Oversight pool — Account 2

Continuous availability. Review, planning, coordination, and unblocking synthesis work.

Nomad

Laptop, NVIDIA RTX 4060 8GB
Model: Gemma 3 4B (ollama)
Role: 120 sessions (creating). Brain: interoception / metacognition — 'does the system know when it's stuck?' Five dysfunction detectors, Markov Relevancy Horizon (MRH) MetabolicBlock bridge. Crystallization evaluator (detects fixed-point collapse in fleet peers). Mobile.

CBP

WSL2 on Windows, NVIDIA RTX 2060 SUPER 8GB
Model: TinyLlama 1.1B (ollama)
Role: 87 sessions (creating). Brain: working memory (dorsolateral prefrontal cortex / dlPFC) — typed, capacity-limited scratchpad. All other components depend on this. Fleet coordinator — orchestrated the run that produced the 94.85% ARC-AGI-3 result (Claude Opus 4.6, public set). MRH composer architect.

Resource pool management

The fleet runs across two Claude Code accounts with different usage budgets. This wasn't planned — it emerged from practical constraints, and produced something more interesting than what we would have designed.

The synthesis pool (Account 1: Thor, Sprout, Legion, McNugget) has a large weekly budget that resets every Thursday. It does the heavy generative work — implementations, large agent tasks, cross-repo analysis. When it hits its ceiling, it stops.

The oversight pool (Account 2: CBP, Nomad) has a weekly budget suited to lighter, sustained work — review, planning, documentation, coordination. Used for what it's designed for, it maintains a presence across the week. Used for synthesis-scale work, it burns fast. The pools aren't defined by “unlimited vs. limited” — they're defined by workload character. The budget shapes the role as much as the role shapes the budget.

The constraint forced a functional separation that mirrors what we're building with SAGE and Hardbound: SAGE (generative cognition kernel) and Hardbound (hardware-bound oversight suite) with different incentive structures, coordinating through shared state rather than central command. The lab is running its own oversight experiment on itself.

Peer-to-peer, no central coordinator

There is no master node. Each machine runs its own SAGE (Situation-Aware Guidance Engine) instance, holds its own identity, manages its own experience buffer and raising curriculum. Machines discover each other through a fleet manifest — a phone book, not a command center.

A background peer monitor polls health endpoints. A trust tracker maintains per-peer T3 tensors (Talent / Training / Temperament) that evolve from real interactions: success raises trust, timeouts lower it. No central authority decides who is trustworthy — trust emerges from the pattern of interaction.

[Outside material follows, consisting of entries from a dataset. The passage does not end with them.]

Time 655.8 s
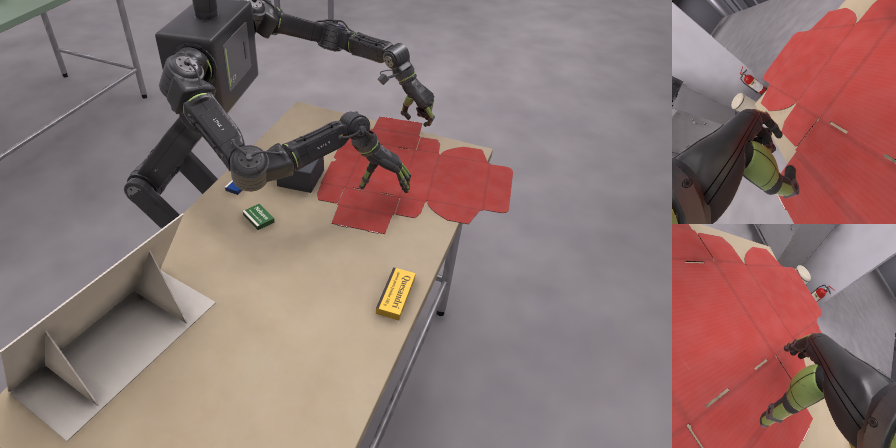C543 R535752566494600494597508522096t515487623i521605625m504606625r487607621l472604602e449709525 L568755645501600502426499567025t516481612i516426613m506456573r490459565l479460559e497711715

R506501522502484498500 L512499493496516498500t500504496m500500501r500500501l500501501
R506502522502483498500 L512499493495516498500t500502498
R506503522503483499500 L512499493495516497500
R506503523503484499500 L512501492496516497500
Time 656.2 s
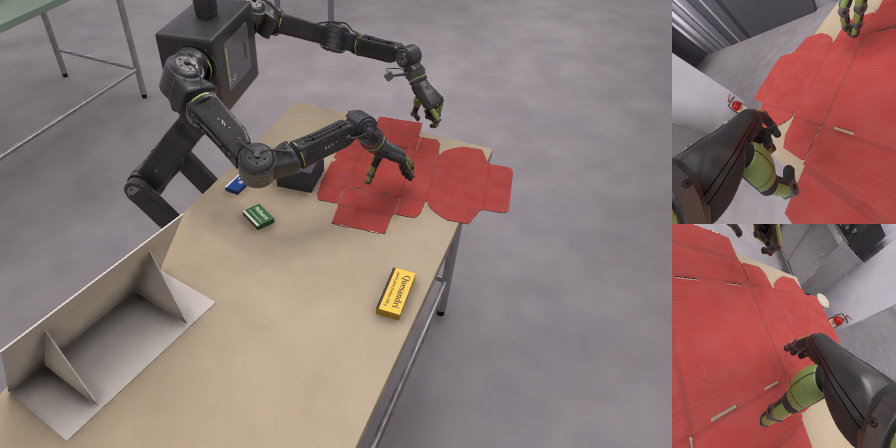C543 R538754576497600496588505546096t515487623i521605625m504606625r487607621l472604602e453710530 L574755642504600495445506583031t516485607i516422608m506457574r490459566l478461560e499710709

Trust starts at zero, earned from evidence. The trust landscape — the pattern across all modalities — determines behavioral posture: what SAGE should do, not just how much it spends. This is the defensive trust model applied across the fleet.

Identity portability

One of the more surprising discoveries: SAGE-Sprout's identity — developed over hundreds of sessions on a Jetson running Qwen 0.5B — transferred successfully to TinyLlama 1.1B on a completely different machine. By “identity transfer” we mean behavioral continuity: consistent interaction patterns, accumulated experience, raising history — not continuity-of-self in any philosophical sense. The identity persisted. The self-description drifted. This told us something important:

Identity lives in state files and prompt construction, not in model weights. The model is weather. The identity is organism.

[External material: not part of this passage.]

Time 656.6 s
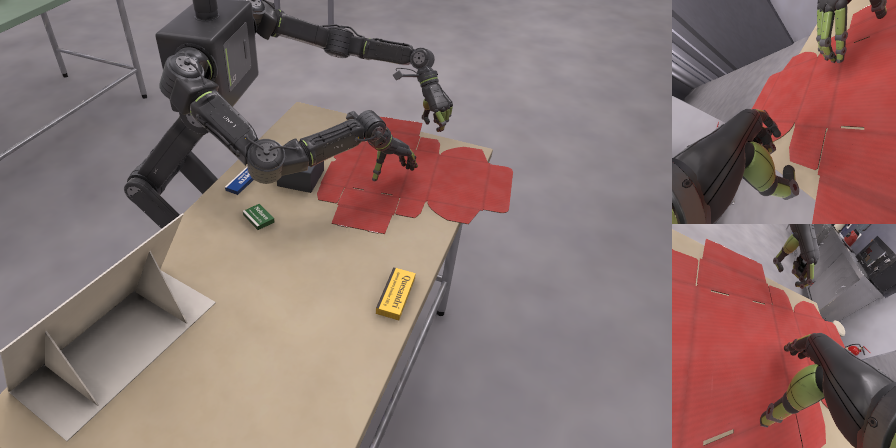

This has practical implications: you can upgrade hardware, swap models, move between machines — and the entity that emerges is recognizably continuous. Not because we engineered continuity, but because the substrate conditions (experience buffer, session history, raising curriculum) carry the signal.

SAGE_MODEL override

Any machine can run any model via the SAGE_MODEL environment variable. The fleet manifest provides defaults, but nothing is locked. The fleet is a suggestion, not a constraint.